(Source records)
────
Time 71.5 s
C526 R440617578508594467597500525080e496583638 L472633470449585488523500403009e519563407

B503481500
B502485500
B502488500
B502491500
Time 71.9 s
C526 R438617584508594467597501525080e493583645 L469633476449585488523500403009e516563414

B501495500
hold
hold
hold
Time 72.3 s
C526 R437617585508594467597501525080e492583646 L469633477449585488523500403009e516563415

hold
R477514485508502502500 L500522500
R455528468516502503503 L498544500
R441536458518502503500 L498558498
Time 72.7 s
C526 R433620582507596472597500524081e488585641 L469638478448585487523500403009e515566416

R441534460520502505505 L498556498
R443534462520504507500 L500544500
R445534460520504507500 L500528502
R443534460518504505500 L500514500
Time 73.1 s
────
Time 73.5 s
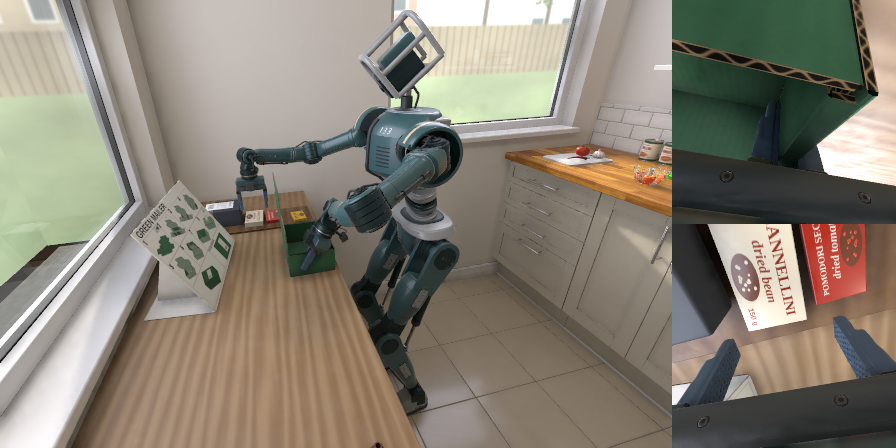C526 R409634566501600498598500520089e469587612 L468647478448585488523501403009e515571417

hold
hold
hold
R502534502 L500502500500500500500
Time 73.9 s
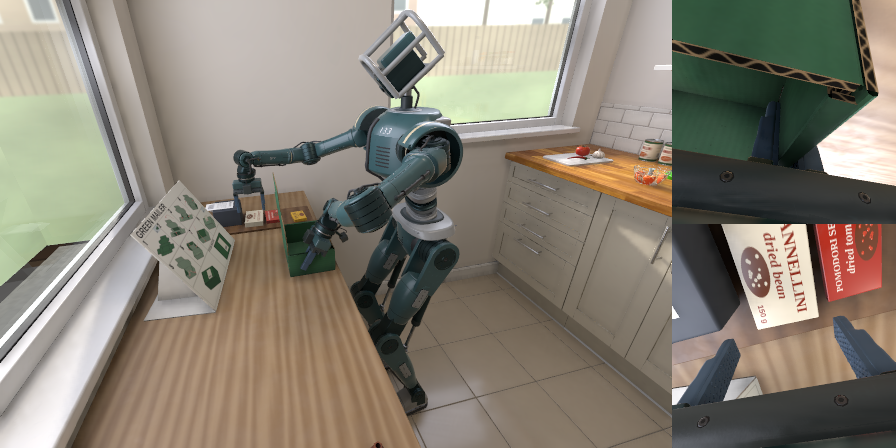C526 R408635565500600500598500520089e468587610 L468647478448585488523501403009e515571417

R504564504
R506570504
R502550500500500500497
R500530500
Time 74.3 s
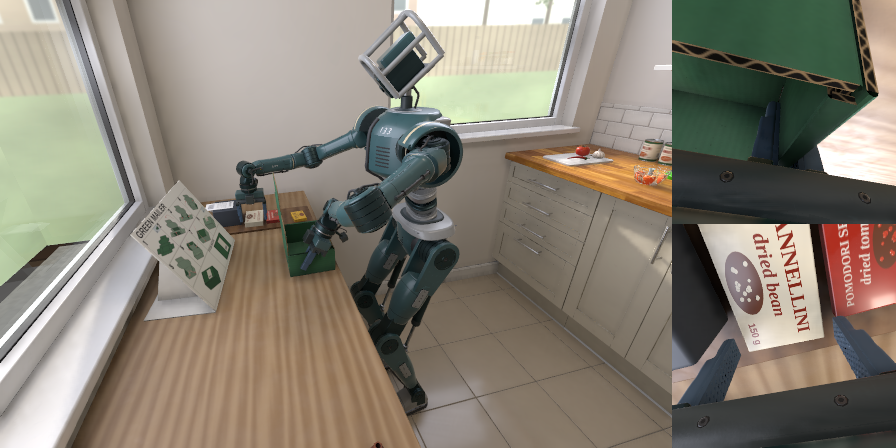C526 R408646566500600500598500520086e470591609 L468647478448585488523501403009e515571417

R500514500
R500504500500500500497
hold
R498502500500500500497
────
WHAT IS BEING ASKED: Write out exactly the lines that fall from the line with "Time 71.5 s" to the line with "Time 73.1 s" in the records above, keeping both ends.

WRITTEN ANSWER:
Time 71.5 s
C526 R440617578508594467597500525080e496583638 L472633470449585488523500403009e519563407

B503481500
B502485500
B502488500
B502491500
Time 71.9 s
C526 R438617584508594467597501525080e493583645 L469633476449585488523500403009e516563414

B501495500
hold
hold
hold
Time 72.3 s
C526 R437617585508594467597501525080e492583646 L469633477449585488523500403009e516563415

hold
R477514485508502502500 L500522500
R455528468516502503503 L498544500
R441536458518502503500 L498558498
Time 72.7 s
C526 R433620582507596472597500524081e488585641 L469638478448585487523500403009e515566416

R441534460520502505505 L498556498
R443534462520504507500 L500544500
R445534460520504507500 L500528502
R443534460518504505500 L500514500
Time 73.1 s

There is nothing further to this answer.